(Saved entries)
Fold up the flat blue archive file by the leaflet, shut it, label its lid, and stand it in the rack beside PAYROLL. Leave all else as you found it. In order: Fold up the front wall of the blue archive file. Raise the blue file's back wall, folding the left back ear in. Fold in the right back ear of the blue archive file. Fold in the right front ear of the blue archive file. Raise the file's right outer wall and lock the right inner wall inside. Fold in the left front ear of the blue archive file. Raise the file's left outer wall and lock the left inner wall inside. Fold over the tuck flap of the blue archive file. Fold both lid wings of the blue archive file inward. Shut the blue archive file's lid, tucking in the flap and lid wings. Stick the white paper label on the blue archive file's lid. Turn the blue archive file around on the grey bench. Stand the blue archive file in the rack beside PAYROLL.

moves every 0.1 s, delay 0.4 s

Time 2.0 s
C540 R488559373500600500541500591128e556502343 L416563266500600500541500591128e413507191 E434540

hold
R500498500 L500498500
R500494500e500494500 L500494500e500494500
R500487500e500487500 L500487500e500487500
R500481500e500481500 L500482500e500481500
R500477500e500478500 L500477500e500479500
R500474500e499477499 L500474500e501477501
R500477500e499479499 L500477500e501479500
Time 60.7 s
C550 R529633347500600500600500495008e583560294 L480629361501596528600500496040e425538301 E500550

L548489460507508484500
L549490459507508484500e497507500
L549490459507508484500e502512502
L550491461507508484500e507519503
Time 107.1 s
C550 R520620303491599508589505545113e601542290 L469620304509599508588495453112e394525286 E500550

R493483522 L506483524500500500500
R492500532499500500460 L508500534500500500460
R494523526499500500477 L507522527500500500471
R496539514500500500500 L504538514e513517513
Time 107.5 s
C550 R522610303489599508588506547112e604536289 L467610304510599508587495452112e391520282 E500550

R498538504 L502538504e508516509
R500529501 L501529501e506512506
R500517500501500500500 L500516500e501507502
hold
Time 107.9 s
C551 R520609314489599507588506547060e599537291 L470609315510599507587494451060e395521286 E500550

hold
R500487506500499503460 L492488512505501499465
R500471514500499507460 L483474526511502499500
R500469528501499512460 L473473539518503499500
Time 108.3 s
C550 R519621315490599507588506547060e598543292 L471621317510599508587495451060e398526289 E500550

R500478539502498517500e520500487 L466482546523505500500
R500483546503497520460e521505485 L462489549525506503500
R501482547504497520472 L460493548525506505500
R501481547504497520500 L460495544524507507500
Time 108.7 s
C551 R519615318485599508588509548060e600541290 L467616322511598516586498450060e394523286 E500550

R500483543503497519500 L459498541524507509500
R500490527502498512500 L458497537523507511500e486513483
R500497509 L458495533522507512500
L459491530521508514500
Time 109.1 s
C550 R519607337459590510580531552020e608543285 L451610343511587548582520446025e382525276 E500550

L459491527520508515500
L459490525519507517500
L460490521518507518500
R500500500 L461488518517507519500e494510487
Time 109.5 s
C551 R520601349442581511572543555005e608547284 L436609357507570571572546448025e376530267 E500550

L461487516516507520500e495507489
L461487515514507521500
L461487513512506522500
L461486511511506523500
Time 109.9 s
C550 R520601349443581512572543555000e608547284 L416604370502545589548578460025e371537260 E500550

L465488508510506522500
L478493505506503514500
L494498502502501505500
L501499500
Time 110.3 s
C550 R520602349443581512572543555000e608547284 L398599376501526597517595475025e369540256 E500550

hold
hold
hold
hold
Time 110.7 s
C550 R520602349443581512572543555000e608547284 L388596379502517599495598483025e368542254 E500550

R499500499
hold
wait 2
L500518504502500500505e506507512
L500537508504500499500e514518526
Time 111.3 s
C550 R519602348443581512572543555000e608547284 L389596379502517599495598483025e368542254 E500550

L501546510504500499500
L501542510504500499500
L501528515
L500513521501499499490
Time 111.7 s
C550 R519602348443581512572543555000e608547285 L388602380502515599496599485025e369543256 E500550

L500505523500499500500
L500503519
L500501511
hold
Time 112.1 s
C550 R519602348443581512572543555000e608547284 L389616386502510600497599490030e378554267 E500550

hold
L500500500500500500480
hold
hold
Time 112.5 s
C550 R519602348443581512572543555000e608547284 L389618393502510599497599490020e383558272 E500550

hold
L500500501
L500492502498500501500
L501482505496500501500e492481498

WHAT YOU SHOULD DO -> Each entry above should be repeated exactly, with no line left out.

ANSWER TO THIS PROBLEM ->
Fold up the flat blue archive file by the leaflet, shut it, label its lid, and stand it in the rack beside PAYROLL. Leave all else as you found it. In order: Fold up the front wall of the blue archive file. Raise the blue file's back wall, folding the left back ear in. Fold in the right back ear of the blue archive file. Fold in the right front ear of the blue archive file. Raise the file's right outer wall and lock the right inner wall inside. Fold in the left front ear of the blue archive file. Raise the file's left outer wall and lock the left inner wall inside. Fold over the tuck flap of the blue archive file. Fold both lid wings of the blue archive file inward. Shut the blue archive file's lid, tucking in the flap and lid wings. Stick the white paper label on the blue archive file's lid. Turn the blue archive file around on the grey bench. Stand the blue archive file in the rack beside PAYROLL.

moves every 0.1 s, delay 0.4 s

Time 2.0 s
C540 R488559373500600500541500591128e556502343 L416563266500600500541500591128e413507191 E434540

hold
R500498500 L500498500
R500494500e500494500 L500494500e500494500
R500487500e500487500 L500487500e500487500
R500481500e500481500 L500482500e500481500
R500477500e500478500 L500477500e500479500
R500474500e499477499 L500474500e501477501
R500477500e499479499 L500477500e501479500
Time 60.7 s
C550 R529633347500600500600500495008e583560294 L480629361501596528600500496040e425538301 E500550

L548489460507508484500
L549490459507508484500e497507500
L549490459507508484500e502512502
L550491461507508484500e507519503
Time 107.1 s
C550 R520620303491599508589505545113e601542290 L469620304509599508588495453112e394525286 E500550

R493483522 L506483524500500500500
R492500532499500500460 L508500534500500500460
R494523526499500500477 L507522527500500500471
R496539514500500500500 L504538514e513517513
Time 107.5 s
C550 R522610303489599508588506547112e604536289 L467610304510599508587495452112e391520282 E500550

R498538504 L502538504e508516509
R500529501 L501529501e506512506
R500517500501500500500 L500516500e501507502
hold
Time 107.9 s
C551 R520609314489599507588506547060e599537291 L470609315510599507587494451060e395521286 E500550

hold
R500487506500499503460 L492488512505501499465
R500471514500499507460 L483474526511502499500
R500469528501499512460 L473473539518503499500
Time 108.3 s
C550 R519621315490599507588506547060e598543292 L471621317510599508587495451060e398526289 E500550

R500478539502498517500e520500487 L466482546523505500500
R500483546503497520460e521505485 L462489549525506503500
R501482547504497520472 L460493548525506505500
R501481547504497520500 L460495544524507507500
Time 108.7 s
C551 R519615318485599508588509548060e600541290 L467616322511598516586498450060e394523286 E500550

R500483543503497519500 L459498541524507509500
R500490527502498512500 L458497537523507511500e486513483
R500497509 L458495533522507512500
L459491530521508514500
Time 109.1 s
C550 R519607337459590510580531552020e608543285 L451610343511587548582520446025e382525276 E500550

L459491527520508515500
L459490525519507517500
L460490521518507518500
R500500500 L461488518517507519500e494510487
Time 109.5 s
C551 R520601349442581511572543555005e608547284 L436609357507570571572546448025e376530267 E500550

L461487516516507520500e495507489
L461487515514507521500
L461487513512506522500
L461486511511506523500
Time 109.9 s
C550 R520601349443581512572543555000e608547284 L416604370502545589548578460025e371537260 E500550

L465488508510506522500
L478493505506503514500
L494498502502501505500
L501499500
Time 110.3 s
C550 R520602349443581512572543555000e608547284 L398599376501526597517595475025e369540256 E500550

hold
hold
hold
hold
Time 110.7 s
C550 R520602349443581512572543555000e608547284 L388596379502517599495598483025e368542254 E500550

R499500499
hold
wait 2
L500518504502500500505e506507512
L500537508504500499500e514518526
Time 111.3 s
C550 R519602348443581512572543555000e608547284 L389596379502517599495598483025e368542254 E500550

L501546510504500499500
L501542510504500499500
L501528515
L500513521501499499490
Time 111.7 s
C550 R519602348443581512572543555000e608547285 L388602380502515599496599485025e369543256 E500550

L500505523500499500500
L500503519
L500501511
hold
Time 112.1 s
C550 R519602348443581512572543555000e608547284 L389616386502510600497599490030e378554267 E500550

hold
L500500500500500500480
hold
hold
Time 112.5 s
C550 R519602348443581512572543555000e608547284 L389618393502510599497599490020e383558272 E500550

hold
L500500501
L500492502498500501500
L501482505496500501500e492481498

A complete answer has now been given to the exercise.